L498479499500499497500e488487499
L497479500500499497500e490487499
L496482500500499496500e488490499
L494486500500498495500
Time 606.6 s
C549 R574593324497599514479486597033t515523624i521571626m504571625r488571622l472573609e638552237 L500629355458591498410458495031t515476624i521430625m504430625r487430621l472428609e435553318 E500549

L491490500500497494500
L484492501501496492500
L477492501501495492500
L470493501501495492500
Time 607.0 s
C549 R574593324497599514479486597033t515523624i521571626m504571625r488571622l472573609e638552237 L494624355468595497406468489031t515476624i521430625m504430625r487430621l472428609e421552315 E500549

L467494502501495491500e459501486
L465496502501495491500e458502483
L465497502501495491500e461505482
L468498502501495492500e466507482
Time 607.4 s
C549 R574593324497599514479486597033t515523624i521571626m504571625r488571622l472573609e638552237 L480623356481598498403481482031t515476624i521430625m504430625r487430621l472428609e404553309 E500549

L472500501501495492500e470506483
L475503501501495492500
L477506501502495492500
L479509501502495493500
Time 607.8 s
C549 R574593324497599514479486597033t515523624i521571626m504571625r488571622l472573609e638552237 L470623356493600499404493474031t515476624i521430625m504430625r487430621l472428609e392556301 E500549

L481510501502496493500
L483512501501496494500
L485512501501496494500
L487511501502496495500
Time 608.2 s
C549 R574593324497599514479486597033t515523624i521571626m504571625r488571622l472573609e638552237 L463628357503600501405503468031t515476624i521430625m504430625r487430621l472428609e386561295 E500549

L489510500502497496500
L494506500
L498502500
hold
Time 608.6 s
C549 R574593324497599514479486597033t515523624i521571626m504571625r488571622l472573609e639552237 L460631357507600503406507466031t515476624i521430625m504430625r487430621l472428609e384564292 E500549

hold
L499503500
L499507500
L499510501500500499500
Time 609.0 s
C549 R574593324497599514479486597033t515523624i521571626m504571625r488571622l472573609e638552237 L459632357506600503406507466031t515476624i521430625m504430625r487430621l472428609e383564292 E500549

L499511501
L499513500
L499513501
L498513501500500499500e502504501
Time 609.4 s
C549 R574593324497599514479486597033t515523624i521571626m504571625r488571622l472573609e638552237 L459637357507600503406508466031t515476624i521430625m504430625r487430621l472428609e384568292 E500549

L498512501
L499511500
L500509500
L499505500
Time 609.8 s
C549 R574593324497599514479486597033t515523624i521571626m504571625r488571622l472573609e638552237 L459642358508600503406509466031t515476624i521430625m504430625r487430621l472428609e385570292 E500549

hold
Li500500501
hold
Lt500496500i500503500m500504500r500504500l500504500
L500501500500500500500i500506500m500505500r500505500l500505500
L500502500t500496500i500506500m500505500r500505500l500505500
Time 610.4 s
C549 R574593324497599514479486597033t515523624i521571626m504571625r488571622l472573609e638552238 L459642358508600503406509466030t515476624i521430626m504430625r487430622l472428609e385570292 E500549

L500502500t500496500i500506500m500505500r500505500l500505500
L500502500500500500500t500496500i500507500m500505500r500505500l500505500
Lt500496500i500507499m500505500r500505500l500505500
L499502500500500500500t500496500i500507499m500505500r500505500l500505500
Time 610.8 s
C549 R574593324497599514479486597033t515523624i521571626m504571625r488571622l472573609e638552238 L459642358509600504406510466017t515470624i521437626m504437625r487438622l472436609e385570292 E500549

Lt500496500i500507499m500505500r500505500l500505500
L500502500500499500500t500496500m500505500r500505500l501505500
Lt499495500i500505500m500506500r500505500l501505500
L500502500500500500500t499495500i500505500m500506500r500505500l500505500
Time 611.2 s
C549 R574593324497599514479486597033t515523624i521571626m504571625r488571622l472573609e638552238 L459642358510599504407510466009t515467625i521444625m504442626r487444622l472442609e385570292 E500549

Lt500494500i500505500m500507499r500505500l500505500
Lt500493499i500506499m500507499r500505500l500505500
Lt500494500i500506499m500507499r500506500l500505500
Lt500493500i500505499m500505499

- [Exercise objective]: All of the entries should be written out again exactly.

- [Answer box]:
L498479499500499497500e488487499
L497479500500499497500e490487499
L496482500500499496500e488490499
L494486500500498495500
Time 606.6 s
C549 R574593324497599514479486597033t515523624i521571626m504571625r488571622l472573609e638552237 L500629355458591498410458495031t515476624i521430625m504430625r487430621l472428609e435553318 E500549

L491490500500497494500
L484492501501496492500
L477492501501495492500
L470493501501495492500
Time 607.0 s
C549 R574593324497599514479486597033t515523624i521571626m504571625r488571622l472573609e638552237 L494624355468595497406468489031t515476624i521430625m504430625r487430621l472428609e421552315 E500549

L467494502501495491500e459501486
L465496502501495491500e458502483
L465497502501495491500e461505482
L468498502501495492500e466507482
Time 607.4 s
C549 R574593324497599514479486597033t515523624i521571626m504571625r488571622l472573609e638552237 L480623356481598498403481482031t515476624i521430625m504430625r487430621l472428609e404553309 E500549

L472500501501495492500e470506483
L475503501501495492500
L477506501502495492500
L479509501502495493500
Time 607.8 s
C549 R574593324497599514479486597033t515523624i521571626m504571625r488571622l472573609e638552237 L470623356493600499404493474031t515476624i521430625m504430625r487430621l472428609e392556301 E500549

L481510501502496493500
L483512501501496494500
L485512501501496494500
L487511501502496495500
Time 608.2 s
C549 R574593324497599514479486597033t515523624i521571626m504571625r488571622l472573609e638552237 L463628357503600501405503468031t515476624i521430625m504430625r487430621l472428609e386561295 E500549

L489510500502497496500
L494506500
L498502500
hold
Time 608.6 s
C549 R574593324497599514479486597033t515523624i521571626m504571625r488571622l472573609e639552237 L460631357507600503406507466031t515476624i521430625m504430625r487430621l472428609e384564292 E500549

hold
L499503500
L499507500
L499510501500500499500
Time 609.0 s
C549 R574593324497599514479486597033t515523624i521571626m504571625r488571622l472573609e638552237 L459632357506600503406507466031t515476624i521430625m504430625r487430621l472428609e383564292 E500549

L499511501
L499513500
L499513501
L498513501500500499500e502504501
Time 609.4 s
C549 R574593324497599514479486597033t515523624i521571626m504571625r488571622l472573609e638552237 L459637357507600503406508466031t515476624i521430625m504430625r487430621l472428609e384568292 E500549

L498512501
L499511500
L500509500
L499505500
Time 609.8 s
C549 R574593324497599514479486597033t515523624i521571626m504571625r488571622l472573609e638552237 L459642358508600503406509466031t515476624i521430625m504430625r487430621l472428609e385570292 E500549

hold
Li500500501
hold
Lt500496500i500503500m500504500r500504500l500504500
L500501500500500500500i500506500m500505500r500505500l500505500
L500502500t500496500i500506500m500505500r500505500l500505500
Time 610.4 s
C549 R574593324497599514479486597033t515523624i521571626m504571625r488571622l472573609e638552238 L459642358508600503406509466030t515476624i521430626m504430625r487430622l472428609e385570292 E500549

L500502500t500496500i500506500m500505500r500505500l500505500
L500502500500500500500t500496500i500507500m500505500r500505500l500505500
Lt500496500i500507499m500505500r500505500l500505500
L499502500500500500500t500496500i500507499m500505500r500505500l500505500
Time 610.8 s
C549 R574593324497599514479486597033t515523624i521571626m504571625r488571622l472573609e638552238 L459642358509600504406510466017t515470624i521437626m504437625r487438622l472436609e385570292 E500549

Lt500496500i500507499m500505500r500505500l500505500
L500502500500499500500t500496500m500505500r500505500l501505500
Lt499495500i500505500m500506500r500505500l501505500
L500502500500500500500t499495500i500505500m500506500r500505500l500505500
Time 611.2 s
C549 R574593324497599514479486597033t515523624i521571626m504571625r488571622l472573609e638552238 L459642358510599504407510466009t515467625i521444625m504442626r487444622l472442609e385570292 E500549

Lt500494500i500505500m500507499r500505500l500505500
Lt500493499i500506499m500507499r500505500l500505500
Lt500494500i500506499m500507499r500506500l500505500
Lt500493500i500505499m500505499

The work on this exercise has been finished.